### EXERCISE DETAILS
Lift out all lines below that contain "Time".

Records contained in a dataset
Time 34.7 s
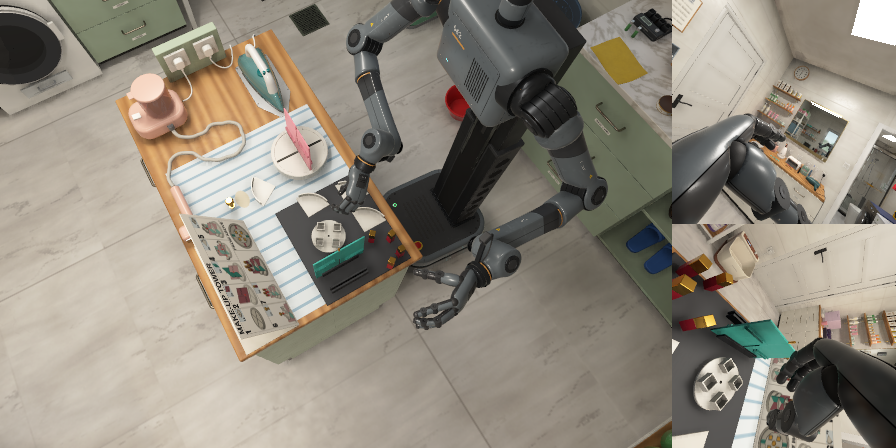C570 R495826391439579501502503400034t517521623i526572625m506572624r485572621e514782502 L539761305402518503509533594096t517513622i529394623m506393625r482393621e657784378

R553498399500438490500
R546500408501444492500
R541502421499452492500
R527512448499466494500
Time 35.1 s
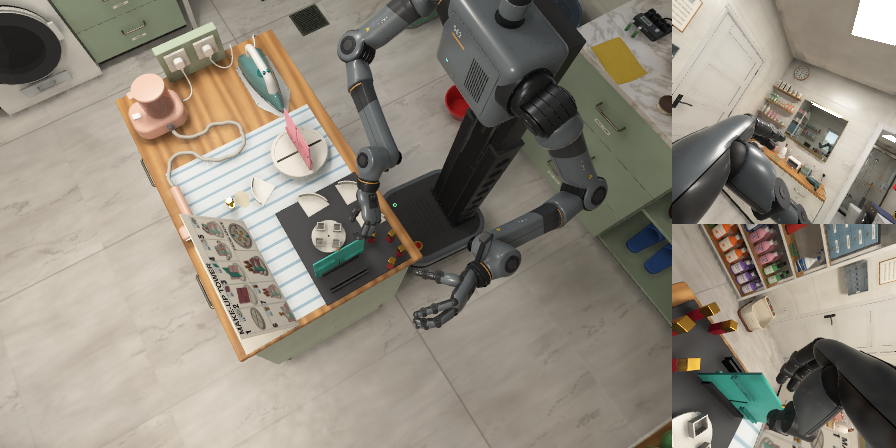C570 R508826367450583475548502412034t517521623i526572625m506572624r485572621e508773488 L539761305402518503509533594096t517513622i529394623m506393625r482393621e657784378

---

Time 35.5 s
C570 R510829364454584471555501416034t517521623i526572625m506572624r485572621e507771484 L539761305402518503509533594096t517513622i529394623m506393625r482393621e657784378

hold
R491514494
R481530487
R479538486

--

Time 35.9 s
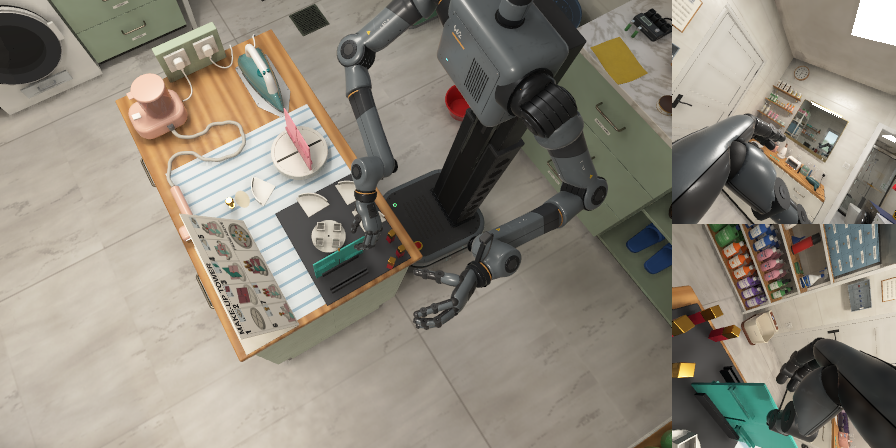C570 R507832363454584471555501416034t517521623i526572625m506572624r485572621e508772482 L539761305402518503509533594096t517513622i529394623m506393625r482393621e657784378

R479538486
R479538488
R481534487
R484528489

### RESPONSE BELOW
Time 34.7 s
Time 35.1 s
Time 35.5 s
Time 35.9 s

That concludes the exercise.